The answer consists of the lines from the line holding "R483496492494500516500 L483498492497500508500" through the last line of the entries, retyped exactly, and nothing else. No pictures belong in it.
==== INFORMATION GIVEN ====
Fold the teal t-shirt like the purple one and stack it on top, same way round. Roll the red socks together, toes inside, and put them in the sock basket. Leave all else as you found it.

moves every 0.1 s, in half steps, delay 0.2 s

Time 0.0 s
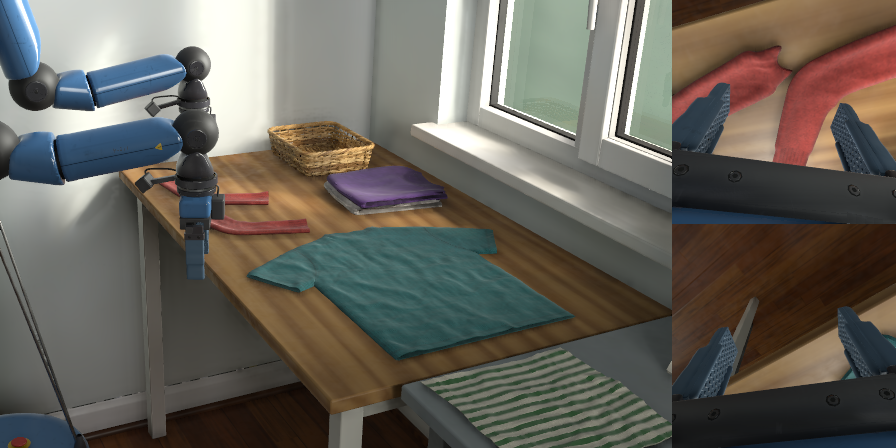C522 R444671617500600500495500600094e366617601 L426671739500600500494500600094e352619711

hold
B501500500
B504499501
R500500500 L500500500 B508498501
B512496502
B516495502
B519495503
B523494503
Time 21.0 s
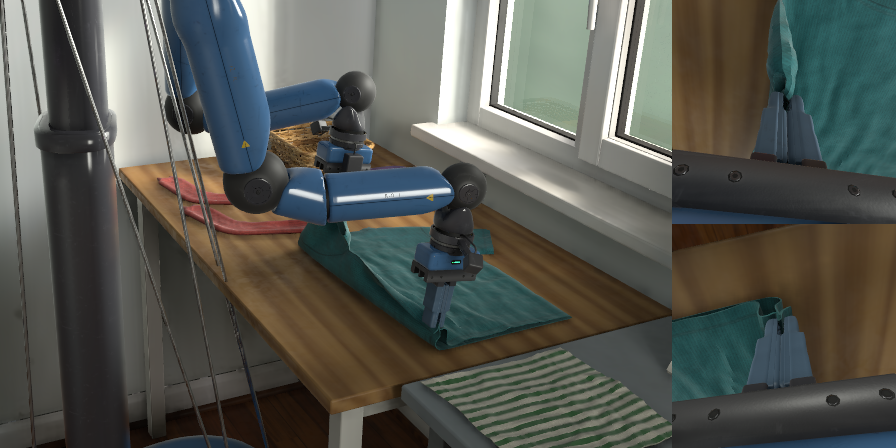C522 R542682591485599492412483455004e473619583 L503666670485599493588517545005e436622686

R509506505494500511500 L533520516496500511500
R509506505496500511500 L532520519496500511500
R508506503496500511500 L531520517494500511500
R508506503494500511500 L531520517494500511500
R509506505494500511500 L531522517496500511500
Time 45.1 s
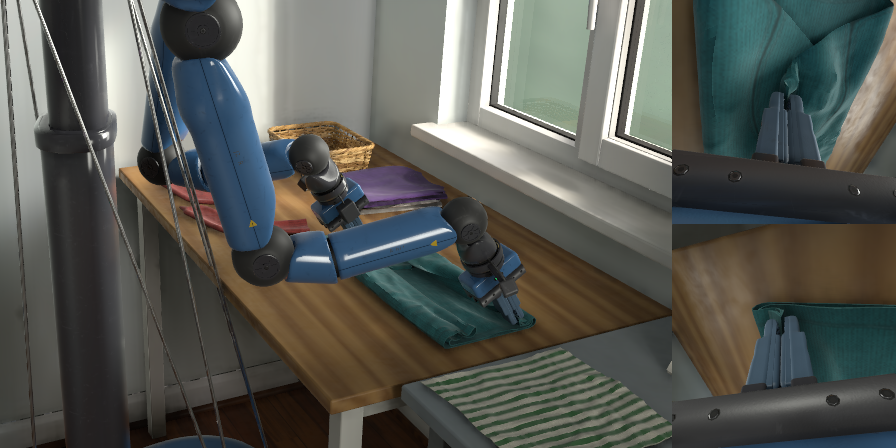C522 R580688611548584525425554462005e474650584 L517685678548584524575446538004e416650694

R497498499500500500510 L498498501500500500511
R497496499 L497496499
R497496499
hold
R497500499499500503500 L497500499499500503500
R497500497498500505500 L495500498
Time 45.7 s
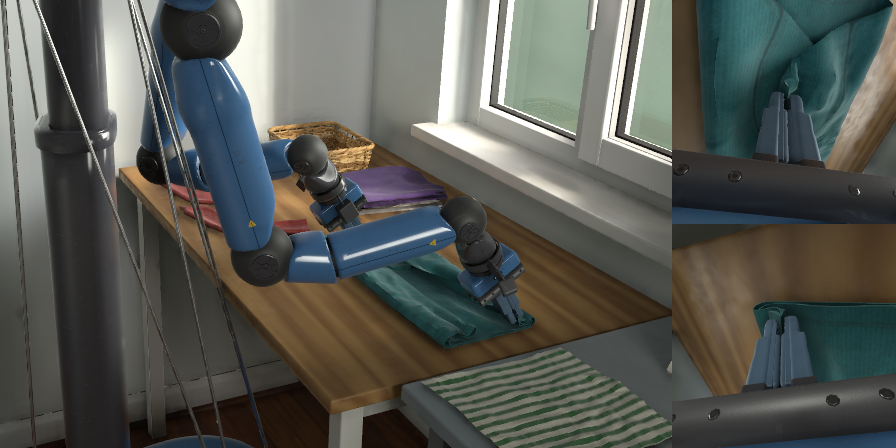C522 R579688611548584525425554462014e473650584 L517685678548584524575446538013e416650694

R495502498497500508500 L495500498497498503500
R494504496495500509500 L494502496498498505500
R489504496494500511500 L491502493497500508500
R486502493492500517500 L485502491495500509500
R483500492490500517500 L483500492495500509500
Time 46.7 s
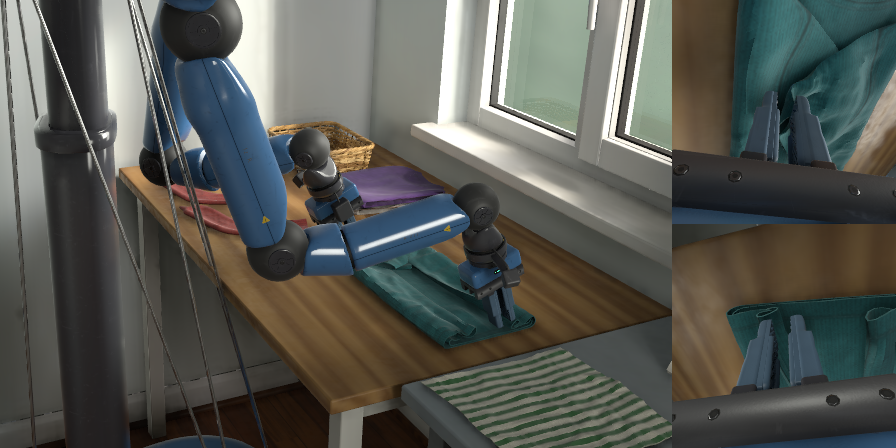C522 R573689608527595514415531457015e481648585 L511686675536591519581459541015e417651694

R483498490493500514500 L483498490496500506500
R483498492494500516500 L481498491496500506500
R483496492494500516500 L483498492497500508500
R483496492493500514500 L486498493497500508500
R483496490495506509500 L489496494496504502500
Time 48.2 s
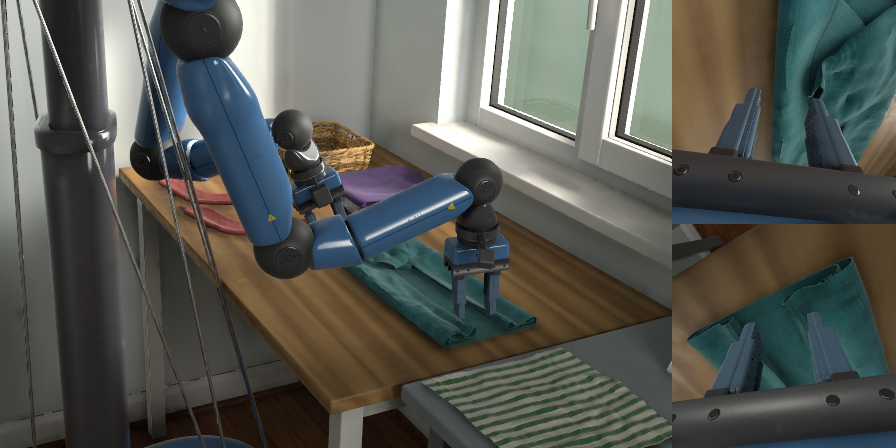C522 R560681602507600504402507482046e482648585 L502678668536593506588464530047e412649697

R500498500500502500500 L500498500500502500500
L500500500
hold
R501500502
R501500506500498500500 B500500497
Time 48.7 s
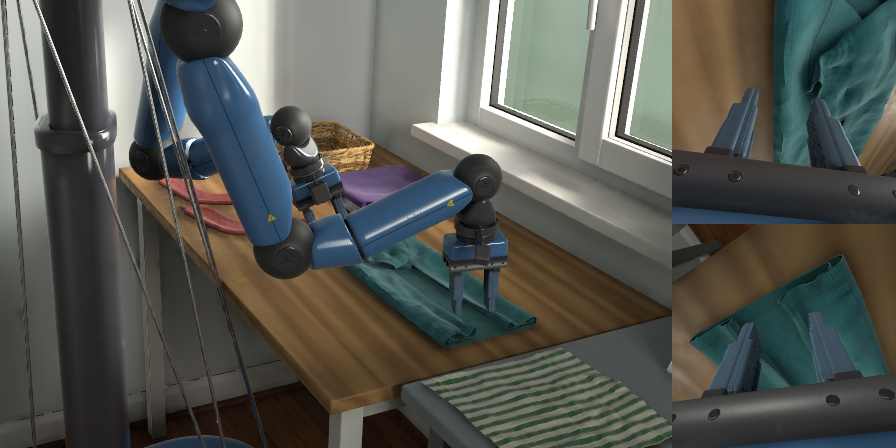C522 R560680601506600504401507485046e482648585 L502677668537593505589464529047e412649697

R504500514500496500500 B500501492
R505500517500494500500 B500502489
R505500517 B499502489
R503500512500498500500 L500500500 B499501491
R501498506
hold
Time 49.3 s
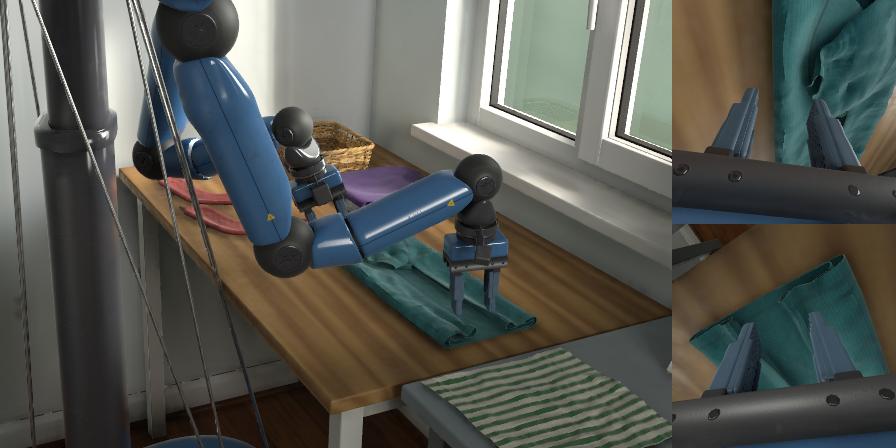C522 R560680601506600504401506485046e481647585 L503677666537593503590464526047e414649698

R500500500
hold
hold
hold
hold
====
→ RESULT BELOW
R483496492494500516500 L483498492497500508500
R483496492493500514500 L486498493497500508500
R483496490495506509500 L489496494496504502500
Time 48.2 s
C522 R560681602507600504402507482046e482648585 L502678668536593506588464530047e412649697

R500498500500502500500 L500498500500502500500
L500500500
hold
R501500502
R501500506500498500500 B500500497
Time 48.7 s
C522 R560680601506600504401507485046e482648585 L502677668537593505589464529047e412649697

R504500514500496500500 B500501492
R505500517500494500500 B500502489
R505500517 B499502489
R503500512500498500500 L500500500 B499501491
R501498506
hold
Time 49.3 s
C522 R560680601506600504401506485046e481647585 L503677666537593503590464526047e414649698

R500500500
hold
hold
hold
hold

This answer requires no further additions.